Vision-Based Prediction of Flashover Using Transformers and Convolutional Long Short-Term Memory Model
Round 1
Reviewer 1 Report
Comments and Suggestions for AuthorsThe manuscript "Vision-based Prediction of Flashover using Transformers and Convolutional Long Short-term Memory Model" predicts the growth of room fires by analyzing spatiotemporal infrared thermal imaging data obtained from full-scale room fire tests. It aims to provide a vision-based intelligent solution for future fire growth prediction tasks. The manuscript has certain practical and theoretical significance in terms of its topic, but the overall content structure of the paper is somewhat disorganized. The manuscript validates existing SwinLSTM-B and SwinLSTM-D models using self-built datasets, and the innovative thinking behind the proposed ideas is relatively simple.
1. The existing work on flashover growth prediction is not specifically listed. The achievements of previous studies and the problems that still exist are not discussed, nor is it clear which issues this manuscript aims to solve.
2. The logical progression between the subsections in Chapter 2, “Materials and Methods,” is somewhat unclear.
3. In Section 3.2, it states, “Therefore, for simplification, we use SwinLSTM from hereon interchangeably with the SwinLSTM-D,” but no comparative experiments are provided to explain whether alternating between SwinLSTM and SwinLSTM-D truly simplifies the task. Why were SwinLSTM and SwinLSTM-D chosen for interchangeability, rather than alternating between SwinLSTM-B and SwinLSTM-D variants?
4. In Section 3.2, it states, “Table 2 also illustrates the comparison size of different LSTM-based models used in this study. Looking at the table, it is clear that SwinLSTM achieved a better MSE loss value (definition of MSE provided in Equation 3) with the cost of slower performance in comparison to the other two models,” but SwinLSTM is not listed in Table 2. In Chapter 3, the distinction between “SwinLSTM” and its variants “SwinLSTM-B” and “SwinLSTM-D” is not clearly made, leading to unclear expression.
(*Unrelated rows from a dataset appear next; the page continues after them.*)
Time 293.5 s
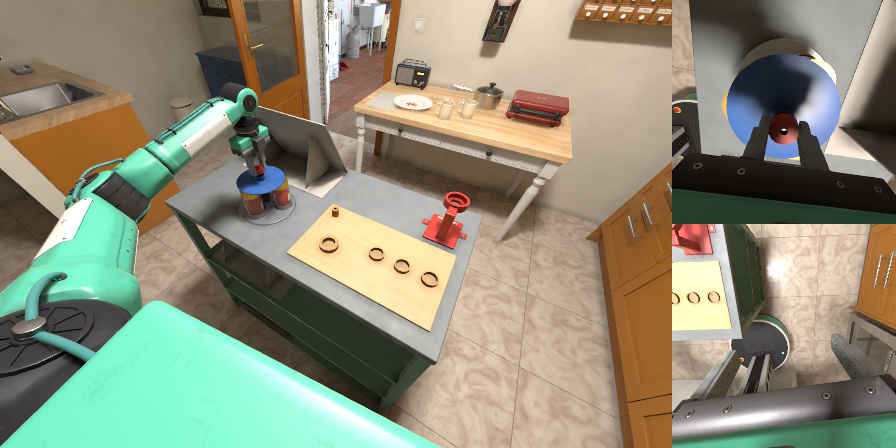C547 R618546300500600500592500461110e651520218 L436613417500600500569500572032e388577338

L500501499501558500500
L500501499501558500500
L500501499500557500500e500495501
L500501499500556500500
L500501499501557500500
5. There is a typo in the introduction section of the manuscript where “ConvLST” is used incorrectly.
6. All images, tables, and equations in the manuscript should be accompanied by detailed explanations within the same chapter. The paper structure is disorganized.
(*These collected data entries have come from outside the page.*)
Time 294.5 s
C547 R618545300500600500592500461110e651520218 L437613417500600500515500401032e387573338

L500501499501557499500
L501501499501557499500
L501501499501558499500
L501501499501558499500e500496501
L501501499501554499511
7. There is no detailed explanation for Table 1. A detailed format check of the manuscript is necessary.
Comments for author File: Comments.pdf
Author Response
1 Answer to Reviewer 1 Comments:
1.1 Summary of the Paper
This paper explores the application of Long Short-Term Memory (LSTM) network models for predicting the growth of room flash fires by training on initial frames of spatiotemporal infrared thermal imaging data to forecast future frames. The study also demonstrates that SwinLSTM, an enhanced LSTM model incorporating transformer components, achieves significantly higher accuracy in predicting room fire flashover compared to ConvLSTM.
1.2 Overall comments
This paper is well-organized and clearly written. The introduction effectively presents the background and motivation for the study and Section two provides a detailed overview of the various network structures used, making it easy for readers to follow and understand the methodology. The paper is technically sound overall; however, I believe the section on numerical experiments requires substantial revision to more effectively support the claims made throughout.
1.3 Concerns
1.3.1 Data preparation
(i) In Line 210, did you use varying image resolutions during training? It seems that in Line 220, only 64*64 resolution images were used. Listing multiple resolutions in Line 210 is confusing if only one size was actually used. Similarly, Line 216 lists different frame lengths, but it's unclear if all were utilized or just one, e.g., 20 in Line 220. In addition, Figure 3 displays 95 seconds of frames, but it appears that only 20 seconds of frames were used, as mentioned in Line 218.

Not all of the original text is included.